Quant au réseau internet à l’intérieur de l’école, celui-ci est contrôlé par l’organisme qui donne accès aux réseaux wi-fi dans les établissements scolaires. «Pour les iPad qu’on distribue aux étudiants, un DMS est en place, c’est un système de gestion qui permet de contrôler ce qui est accessible ou non. Je tiens à souligner que nous respectons la protection des données : on ne voit pas les recherches des élèves, mais nous limitons les accès à certains sites», ajoute Mike Moro.
Des pistes pour l’avenir
En parallèle à ce qui est proposé à Grevenmacher, certains autres établissements du pays ont opté pour une politique encore plus souple avec seulement une distanciation physique entre l’élève et son téléphone pendant les cours. À l’inverse, des lycées ont choisi de serrer la vis au maximum en interdisant purement et simplement les GSM dans les lycées (lire encadré). Une option qui pourrait avoir un avenir au sein du Maacher Lycée.
«Maintenant, dans les écoles fondamentales, les élèves ont l’habitude de ne pas avoir de GSM. Nous sommes en train de réfléchir à un moyen de perpétuer cette habitude lorsqu’ils arrivent chez nous. Nous poursuivrons peut-être cela avec les nouveaux septièmes de l’année prochaine», indique Mike Moro. «Notre rôle est d’être le régulateur et le médiateur auprès des élèves dans ces domaines», conclut Pierre Weissgerber.
Différents niveaux de restrictions
Le premier niveau, obligatoire, mis en place par le ministère de l’Education nationale, prévoit au minimum une «séparation physique et obligatoire entre l’élève et son smartphone et d’autres appareils connectés pendant les cours». Les téléphones doivent être ainsi éteints ou rangés hors de portée et de vue. Six établissements du secondaire ont choisi cette première option. En majorité, ils n’ont pas de classes du cycle inférieur et accueillent des élèves ayant atteint une maturité digitale. Sont notamment concernées l’École nationale de santé du Luxembourg ou encore l’École d’hôtellerie et de tourisme du Luxembourg (EHTL).

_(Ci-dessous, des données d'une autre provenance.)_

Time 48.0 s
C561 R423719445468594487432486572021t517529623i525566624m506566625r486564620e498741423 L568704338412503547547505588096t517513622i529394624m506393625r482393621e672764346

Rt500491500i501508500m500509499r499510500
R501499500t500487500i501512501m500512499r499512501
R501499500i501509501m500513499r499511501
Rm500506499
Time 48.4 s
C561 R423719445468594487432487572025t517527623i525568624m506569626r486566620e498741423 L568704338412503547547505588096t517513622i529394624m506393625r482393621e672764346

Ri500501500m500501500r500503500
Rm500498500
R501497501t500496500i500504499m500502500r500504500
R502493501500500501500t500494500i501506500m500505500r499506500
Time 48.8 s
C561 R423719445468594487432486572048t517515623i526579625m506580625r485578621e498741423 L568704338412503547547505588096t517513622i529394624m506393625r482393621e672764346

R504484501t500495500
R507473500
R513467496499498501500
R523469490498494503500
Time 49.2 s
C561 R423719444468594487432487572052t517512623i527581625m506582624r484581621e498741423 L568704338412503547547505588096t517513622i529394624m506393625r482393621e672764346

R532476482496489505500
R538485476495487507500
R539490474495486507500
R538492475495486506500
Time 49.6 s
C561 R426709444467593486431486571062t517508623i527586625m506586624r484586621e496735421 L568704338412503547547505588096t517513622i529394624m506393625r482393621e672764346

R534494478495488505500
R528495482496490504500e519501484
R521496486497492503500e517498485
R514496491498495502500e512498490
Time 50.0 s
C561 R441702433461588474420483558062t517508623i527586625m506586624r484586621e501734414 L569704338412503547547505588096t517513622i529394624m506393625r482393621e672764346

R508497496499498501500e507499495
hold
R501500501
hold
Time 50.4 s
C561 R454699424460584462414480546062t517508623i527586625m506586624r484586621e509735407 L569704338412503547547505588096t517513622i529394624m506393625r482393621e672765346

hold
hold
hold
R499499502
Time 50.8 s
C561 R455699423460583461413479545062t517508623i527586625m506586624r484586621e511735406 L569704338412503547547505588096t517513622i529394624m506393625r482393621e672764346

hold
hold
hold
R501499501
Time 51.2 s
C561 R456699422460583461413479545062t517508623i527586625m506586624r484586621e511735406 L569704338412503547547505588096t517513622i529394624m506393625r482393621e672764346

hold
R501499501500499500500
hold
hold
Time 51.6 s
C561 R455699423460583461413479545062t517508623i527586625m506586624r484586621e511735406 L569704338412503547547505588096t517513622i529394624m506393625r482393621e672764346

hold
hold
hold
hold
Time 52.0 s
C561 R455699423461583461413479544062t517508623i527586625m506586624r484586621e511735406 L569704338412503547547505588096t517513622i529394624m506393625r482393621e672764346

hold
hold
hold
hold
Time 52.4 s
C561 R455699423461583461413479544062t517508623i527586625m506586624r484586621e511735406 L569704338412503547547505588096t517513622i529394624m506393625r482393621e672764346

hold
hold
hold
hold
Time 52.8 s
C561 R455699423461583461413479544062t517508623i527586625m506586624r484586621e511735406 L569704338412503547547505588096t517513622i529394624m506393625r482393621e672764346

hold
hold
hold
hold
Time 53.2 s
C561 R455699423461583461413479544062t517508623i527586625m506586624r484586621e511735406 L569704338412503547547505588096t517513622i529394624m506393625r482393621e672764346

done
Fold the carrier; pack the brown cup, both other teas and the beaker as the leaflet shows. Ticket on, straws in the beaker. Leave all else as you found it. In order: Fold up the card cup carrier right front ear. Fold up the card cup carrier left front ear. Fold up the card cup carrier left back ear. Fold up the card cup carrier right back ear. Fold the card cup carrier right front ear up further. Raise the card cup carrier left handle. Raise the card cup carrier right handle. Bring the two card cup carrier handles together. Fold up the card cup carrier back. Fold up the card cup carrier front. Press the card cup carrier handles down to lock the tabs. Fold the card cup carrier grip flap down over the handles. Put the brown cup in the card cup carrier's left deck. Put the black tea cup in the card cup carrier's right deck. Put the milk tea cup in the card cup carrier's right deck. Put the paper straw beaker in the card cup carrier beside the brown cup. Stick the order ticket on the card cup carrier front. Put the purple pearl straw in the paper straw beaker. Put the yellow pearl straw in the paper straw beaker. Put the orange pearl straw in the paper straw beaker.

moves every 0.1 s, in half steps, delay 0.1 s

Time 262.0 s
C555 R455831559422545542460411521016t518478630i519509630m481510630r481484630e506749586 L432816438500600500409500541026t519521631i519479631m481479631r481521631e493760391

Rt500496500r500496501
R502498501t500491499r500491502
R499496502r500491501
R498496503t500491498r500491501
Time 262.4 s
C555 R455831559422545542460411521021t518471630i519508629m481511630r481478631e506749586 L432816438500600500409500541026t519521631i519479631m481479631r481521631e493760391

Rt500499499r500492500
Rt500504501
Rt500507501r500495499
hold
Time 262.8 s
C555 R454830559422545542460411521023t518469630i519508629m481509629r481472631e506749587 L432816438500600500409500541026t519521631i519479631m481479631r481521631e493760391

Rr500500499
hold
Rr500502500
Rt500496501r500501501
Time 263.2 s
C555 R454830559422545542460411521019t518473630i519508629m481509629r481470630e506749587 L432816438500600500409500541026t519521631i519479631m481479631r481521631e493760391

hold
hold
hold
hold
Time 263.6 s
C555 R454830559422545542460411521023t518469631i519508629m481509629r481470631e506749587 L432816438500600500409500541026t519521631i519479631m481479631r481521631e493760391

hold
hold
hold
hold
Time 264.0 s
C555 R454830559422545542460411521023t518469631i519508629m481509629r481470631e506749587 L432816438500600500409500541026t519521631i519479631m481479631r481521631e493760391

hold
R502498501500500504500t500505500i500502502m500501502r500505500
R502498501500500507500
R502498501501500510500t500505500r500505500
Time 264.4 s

La grande majorité des établissements (27 sur 38) ont, quant à eux, opté pour le niveau de restriction renforcé. Dans ce cas, les lycées ont la possibilité d’établir des zones dans lesquelles le téléphone portable est soit interdit, soit limité. Et ces espaces peuvent être très différents : le restaurant scolaire, le centre de documentation, des lieux de vie. Ces restrictions peuvent aussi s’appliquer à certains moments de la journée, par exemple, lors des pauses ou lors de la récréation.
Sur les modalités d’application, les établissements étaient libres de constituer leurs propres règles. Au lycée Aline-Mayrisch (Luxembourg), les smartphones sont rangés dans des armoires verrouillées et sont interdits dans le Jugendtreff, un espace de convivialité. Tandis qu’au lycée de garçons de Luxembourg, les élèves de certains niveaux doivent placer leur smartphone dans une pochette à fermeture magnétique. Le Maacher Lycée (Grevenmacher) a, quant à lui, instauré des zones de déconnexion identifiées par un marquage au sol.
D’autres lycées ont choisi d’interdire strictement le smartphone durant toute la journée. Les élèves déposent leur appareil le matin et le récupèrent à la fin des cours. Ce modèle a été choisi par cinq lycées au Luxembourg (lycée Bel-Val, Schengen-Lycée, lycée Ermesinde et écoles internationales Gaston-Thorn et Anne-Beffort).